Mas desfaçatez também porque o Governo sabe que a retenção na fonte do IRS dos trabalhadores por conta de outrém é feita sobre um rendimento real obtido nesse momento, e o PEC – uma espécie de adiantamento do IRC a pagar – é feito na base de um presumível lucro, calculado de forma esdrúxula a partir do volume de proveitos, sem atender à diversidade de rendibilidades e situação muito diferenciada do universo dos pequenos e médios empresários. E isto porque este Governo (tal como o anterior) nunca mais avança com os indicadores de base tecnico-científica para os diferentes sectores de actividade económica com vista à determinação das taxas específicas a aplicar a cada ramo de actividade. Apesar das sucessivas propostas e reclamações do PCP. Mas não só. Enquanto os contribuintes do IRS recebem de forma automática, em cada ano, o excesso pago com a retenção na fonte, os pequenos contribuintes do IRC, para receber o diferencial pago a mais com o PEC, têm de requerer uma inspecção aos Serviços Tributários, que pagarão do seu bolso, como ainda ontem confirmou a Sra. ministra das Finanças. Custo de inspecção que será para as pequenas empresas em geral, superior ao diferencial a receber! Isto é, em geral, nada receberão de reembolso, o que significa que para os contribuintes que pagam de PEC o valor mínimo (1250 euros) o Pagamento Especial por Conta transforma-se, de facto, numa colecta mínima.

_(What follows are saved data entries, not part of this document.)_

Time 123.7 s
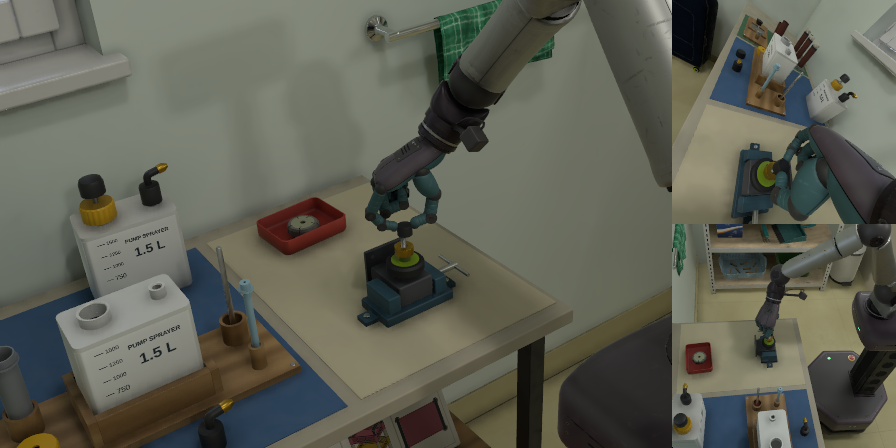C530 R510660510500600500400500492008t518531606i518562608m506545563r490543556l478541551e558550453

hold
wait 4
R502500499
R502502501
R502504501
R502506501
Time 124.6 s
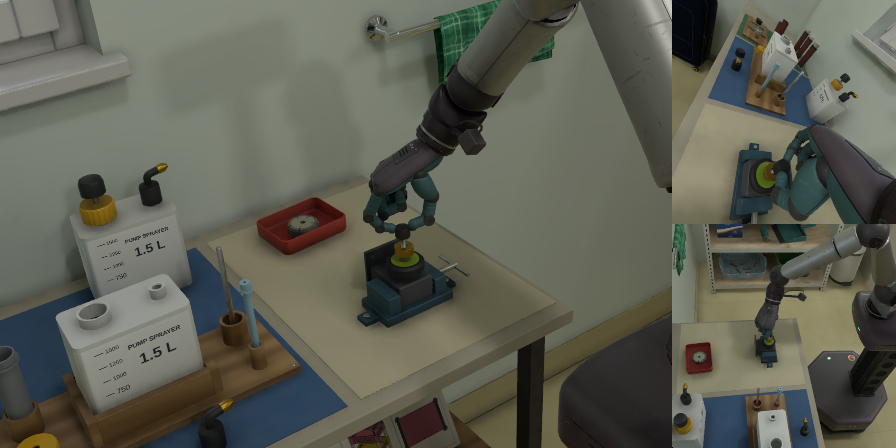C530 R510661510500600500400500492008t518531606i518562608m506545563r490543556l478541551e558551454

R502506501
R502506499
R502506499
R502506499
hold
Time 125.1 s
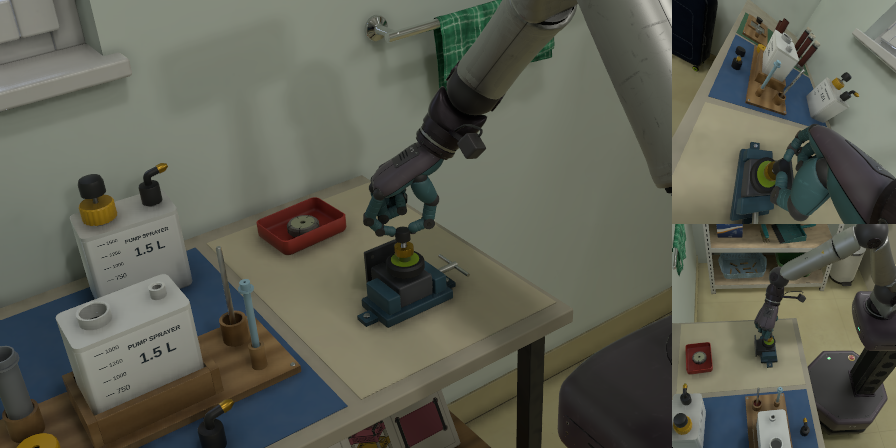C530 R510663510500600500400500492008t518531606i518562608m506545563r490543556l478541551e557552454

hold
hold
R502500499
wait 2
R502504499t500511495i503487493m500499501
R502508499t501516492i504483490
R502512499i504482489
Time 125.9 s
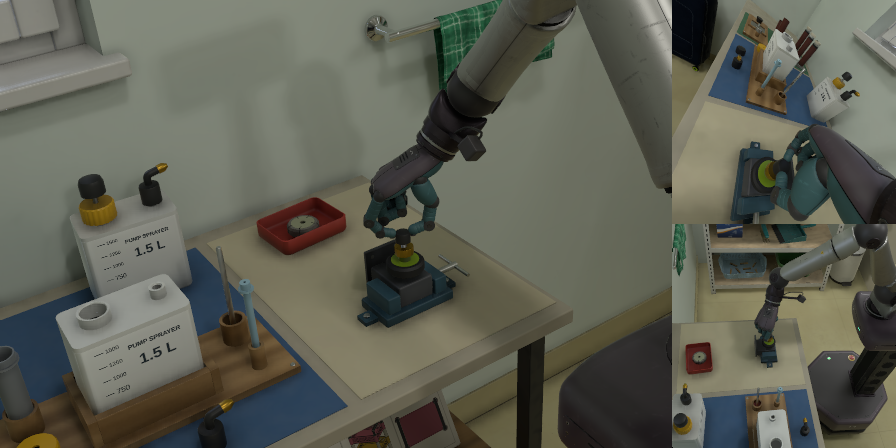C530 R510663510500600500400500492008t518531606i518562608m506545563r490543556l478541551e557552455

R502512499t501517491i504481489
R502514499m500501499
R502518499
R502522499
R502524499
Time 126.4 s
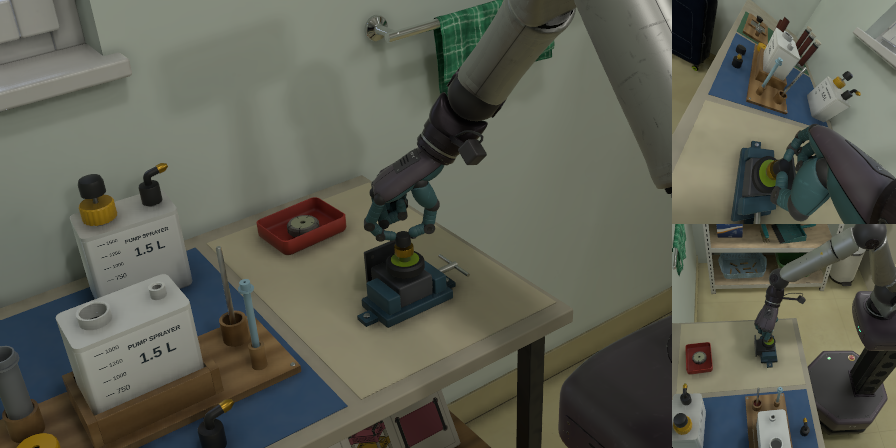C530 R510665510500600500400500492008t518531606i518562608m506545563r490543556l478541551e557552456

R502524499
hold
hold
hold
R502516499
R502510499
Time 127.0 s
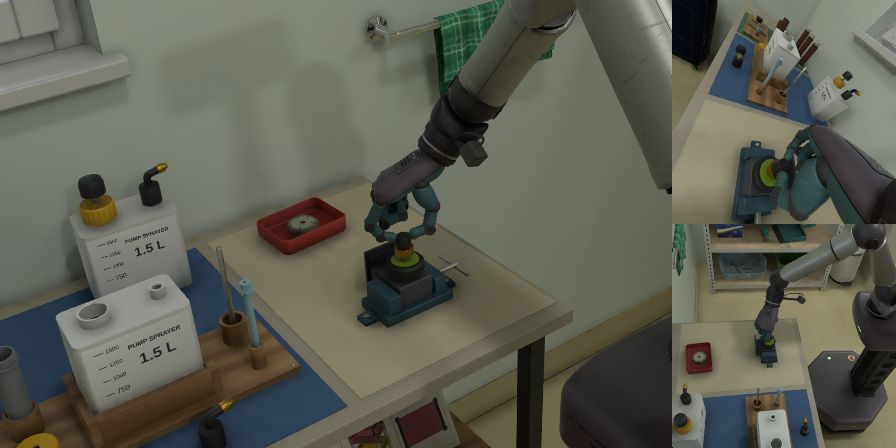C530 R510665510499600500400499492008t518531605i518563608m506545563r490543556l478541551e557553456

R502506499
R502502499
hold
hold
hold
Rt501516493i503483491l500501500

5. Hipocrisia e desfaçatez porque, ao mesmo tempo que a Sra. ministra das Finanças, às 20 horas em solene Conferência de Imprensa, declarava a firme decisão do Governo de manter o quadro de aplicação do PEC em 2003, o Ministério das Finanças cedia perante a luta dos taxistas, aceitando que estes possam vir a ter um regime fiscal específico face à natureza e características próprias das suas empresas, prometendo-lhes desde logo a isenção do pagamento da prestação do PEC de Novembro.

É espantosa a «compreensão» e quase emoção da Sra. ministra perante a situação de pouca rentabilidade, em particular dos taxistas do interior do País.

E a situação difícil de todos os outros pequenos empresários de outros específicos sectores de actividade, Sra. ministra? Vai ou não criar grupos de trabalho com as suas associações empresariais para abordar a especificidade das suas situações até fins de Outubro, e isentá-los também de pagamento da prestação de Novembro? Onde estará a justiça fiscal se tal não for concretizado?

Mas, sendo conhecida da Sra. ministra a necessidade de adequar o IRC e o PEC à conhecida especificidade desses sectores, como deixou o Governo a situação chegar a este ponto? Como não apresentou em sede do Orçamento do Estado ou posteriormente as alterações necessárias?

Não há palavras que possam descrever com suficiente expressividade estes comportamentos políticos.